OpenMage / magento-lts

Official OpenMage LTS codebase | Migrate easily from Magento Community Edition in minutes! Download the source code for free or contribute to OpenMage LTS | Security vulnerability patches, bug fixes, performance improvements and more.
https://www.openmage.org
Open Software License 3.0
870 stars 436 forks source link

Magento responds to incorrectly-cased requests with 200 code #328

Closed colinmollenhour closed 2 years ago

colinmollenhour commented 7 years ago

Because Magento uses case-insensitive collations on it's indexes the routers match url keys that have different cases than the requests. This results in a url "/foo" being accessible with a 200 response at "/foO", "/fOo", "/FOO", etc. According to the HTTP spec this is not necessarily invalid but to the SEO world this is considered a duplicate content problem. Technically I think it would be appropriate for these alternate-cased requests to receive 404 responses which could be accomplished by replacing the indexes on the various url key columns with indexes having case-sensitive collations. Some might advocate though for 301 responses to the correctly-cased urls.

What are your thoughts regarding 200 vs 301 vs 404?
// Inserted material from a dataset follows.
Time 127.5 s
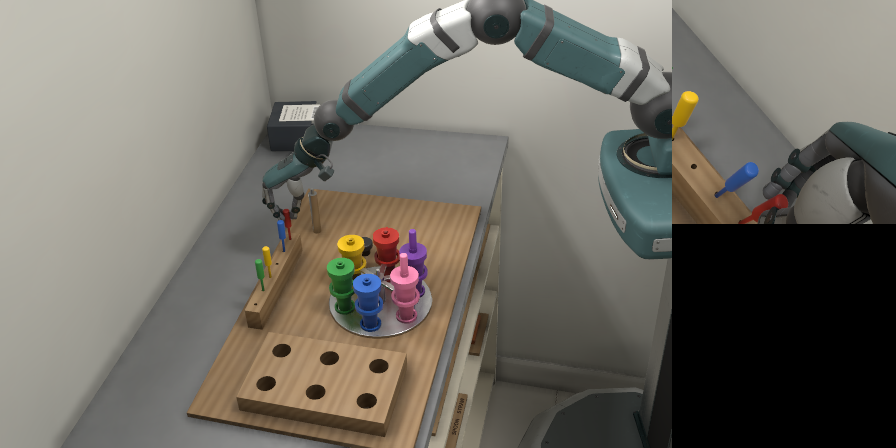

tomekjordan commented 7 years ago

Leave it as is. only 200. 404 is the worst idea. Affecting page rankings. 301 is much better than 404 - but this will be breaking any SEO rewrites for other plugins - I don't know I'm just merchant with some SEO experience it should give 200 always. foo or FOO maybe difference for Apache - but not for Google. so its no matter for SEO. difference for SEO is when you use foo and foo/ or foo with params (but params are often cut with Google search console OK, Magento url rewrites are f***ed much, you can freely add lowercase - save it as default to avoid any duplication in db. Wordpress has great Redirection plugin https://wordpress.org/plugins/redirection/ that does the job. Magento sucks in this area.... but its much better then other ecommerce software.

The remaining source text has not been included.